Porque me preocupa la inseguridad que se debe estar viviendo en las calles de Cataluña, las consecuencias de verse señalado por colgar una bandera u otra o acaso por no colgar ninguna o por esgrimir una proclama u otra o por no querer participar de todo ello y me inquieta tremendamente que parte de mis compañeros de país piense que los oprimo y que respaldo que las fuerzas del orden puedan actuar así contra nosotros. No, ahora mismo no querría verme en Cataluña bajo ningún concepto, pero es que tampoco sé cómo seguir viviendo aquí, cómo arrastrar la responsabilidad ciudadana que me corresponde de todo lo acontecido.
¿Y ahora qué? ¿Cómo será el futuro si es imposible concebir una vuelta atrás, con DUI en suspensión o sin ella? ¿Cómo hablarán de todo ello a nuestros hijos cuando llegue el momento? ¿Qué les querrán contar en los libros de texto que pasó? ¿Será acaso el nuevo relato de los dos bandos que tan bien se nos da sostener en España? Porque habrá quienes digan que salieron a la calle con unas banderas, otras que portaron otras, hirieron a padres, hirieron a hijos, tiraron a muchachas por las escaleras y todo eso pasó, sí, y lo hemos visto – los medios de comunicación se han encargado de imprimirlo en nuestras retinas- y lo recordaremos, aunque, como siempre, unos más que otros, que el ser humano está muy preparado para el olvido por supervivencia o interés. Mientras tanto, ¿seguiremos echándonos a las calles esperando que estalle algo, viendo venir el desastre en cualquier momento?

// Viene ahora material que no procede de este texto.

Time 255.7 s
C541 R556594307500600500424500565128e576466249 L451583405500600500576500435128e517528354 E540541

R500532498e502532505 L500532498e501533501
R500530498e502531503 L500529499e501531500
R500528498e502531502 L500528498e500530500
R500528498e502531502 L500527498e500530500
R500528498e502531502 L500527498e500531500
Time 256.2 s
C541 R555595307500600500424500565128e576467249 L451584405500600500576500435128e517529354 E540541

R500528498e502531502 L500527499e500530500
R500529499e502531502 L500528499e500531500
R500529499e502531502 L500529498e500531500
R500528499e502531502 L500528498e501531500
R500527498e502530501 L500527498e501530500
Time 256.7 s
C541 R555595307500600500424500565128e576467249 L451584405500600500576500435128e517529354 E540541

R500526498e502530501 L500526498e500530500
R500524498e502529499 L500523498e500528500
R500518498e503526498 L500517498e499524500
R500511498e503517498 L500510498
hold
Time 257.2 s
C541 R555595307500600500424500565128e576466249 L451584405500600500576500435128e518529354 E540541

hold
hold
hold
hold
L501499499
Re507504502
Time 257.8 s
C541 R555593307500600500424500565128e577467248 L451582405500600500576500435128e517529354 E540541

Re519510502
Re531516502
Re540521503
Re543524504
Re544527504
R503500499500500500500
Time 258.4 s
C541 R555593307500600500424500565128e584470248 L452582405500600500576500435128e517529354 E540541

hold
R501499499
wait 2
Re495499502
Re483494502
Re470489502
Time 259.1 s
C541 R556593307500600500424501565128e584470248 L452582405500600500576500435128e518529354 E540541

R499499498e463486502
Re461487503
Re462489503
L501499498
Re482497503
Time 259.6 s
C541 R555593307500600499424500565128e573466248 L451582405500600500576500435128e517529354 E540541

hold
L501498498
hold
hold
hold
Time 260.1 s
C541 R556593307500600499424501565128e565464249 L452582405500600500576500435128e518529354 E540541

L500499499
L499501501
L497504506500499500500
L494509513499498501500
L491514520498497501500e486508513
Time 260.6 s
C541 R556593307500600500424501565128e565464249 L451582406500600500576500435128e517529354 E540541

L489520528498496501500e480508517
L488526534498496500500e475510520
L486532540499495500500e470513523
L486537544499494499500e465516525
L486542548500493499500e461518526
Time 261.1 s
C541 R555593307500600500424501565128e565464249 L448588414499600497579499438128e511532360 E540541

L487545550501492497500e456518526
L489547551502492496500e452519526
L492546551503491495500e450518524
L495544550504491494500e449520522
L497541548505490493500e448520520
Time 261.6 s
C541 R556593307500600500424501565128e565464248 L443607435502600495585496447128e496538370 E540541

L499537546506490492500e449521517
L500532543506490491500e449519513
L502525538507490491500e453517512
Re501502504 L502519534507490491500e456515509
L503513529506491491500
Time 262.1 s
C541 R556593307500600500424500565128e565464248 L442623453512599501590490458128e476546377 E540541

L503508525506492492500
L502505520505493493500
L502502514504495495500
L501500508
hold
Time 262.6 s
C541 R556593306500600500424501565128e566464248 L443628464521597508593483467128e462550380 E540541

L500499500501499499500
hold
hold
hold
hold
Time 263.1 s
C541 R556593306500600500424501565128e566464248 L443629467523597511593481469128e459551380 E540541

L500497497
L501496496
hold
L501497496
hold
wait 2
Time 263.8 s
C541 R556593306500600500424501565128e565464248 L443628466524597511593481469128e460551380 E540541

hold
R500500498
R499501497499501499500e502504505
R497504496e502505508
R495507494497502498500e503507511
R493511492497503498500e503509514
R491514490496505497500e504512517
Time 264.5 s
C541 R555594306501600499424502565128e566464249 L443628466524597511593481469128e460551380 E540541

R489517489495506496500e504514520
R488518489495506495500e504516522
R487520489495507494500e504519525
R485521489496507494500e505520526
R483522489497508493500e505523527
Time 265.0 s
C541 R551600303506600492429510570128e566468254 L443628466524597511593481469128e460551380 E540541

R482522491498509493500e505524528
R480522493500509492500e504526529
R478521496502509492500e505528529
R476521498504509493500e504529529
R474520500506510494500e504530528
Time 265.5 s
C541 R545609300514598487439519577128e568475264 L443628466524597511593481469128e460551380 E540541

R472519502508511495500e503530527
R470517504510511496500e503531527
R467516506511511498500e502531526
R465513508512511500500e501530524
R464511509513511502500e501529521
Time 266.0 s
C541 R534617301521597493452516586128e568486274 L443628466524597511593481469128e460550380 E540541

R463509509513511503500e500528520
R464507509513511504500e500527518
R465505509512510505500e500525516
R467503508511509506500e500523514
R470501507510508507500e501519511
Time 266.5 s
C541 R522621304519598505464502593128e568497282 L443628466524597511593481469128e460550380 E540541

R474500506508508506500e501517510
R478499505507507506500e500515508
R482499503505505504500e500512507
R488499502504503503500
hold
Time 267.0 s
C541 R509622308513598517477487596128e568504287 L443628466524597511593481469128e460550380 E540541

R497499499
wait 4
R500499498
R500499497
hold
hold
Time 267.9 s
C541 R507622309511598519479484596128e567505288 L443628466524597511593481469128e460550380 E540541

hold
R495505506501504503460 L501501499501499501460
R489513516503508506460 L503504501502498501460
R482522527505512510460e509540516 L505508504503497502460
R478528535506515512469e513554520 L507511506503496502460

Por eso en casa estamos muy tristes. Nos hemos mudado, todo yace en el nuevo orden común establecido y aún no hemos brindado porque, de repente, nos morimos de tristeza en el sofá. ¿A qué país pertenecemos? ¿Es esta nuestra tierra? ¿Queremos ser consentidores de todo ello?
Cada vez tengo más claro que yo soy de mi casa y mi dolor. Esa es mi patria. Esa es mi tierra. Y no creo que pueda volver a confiar en las fuerzas de seguridad del Estado. Así que sí, cariño, mudémonos o quedémonos en casa para siempre, porque votar no es suficiente.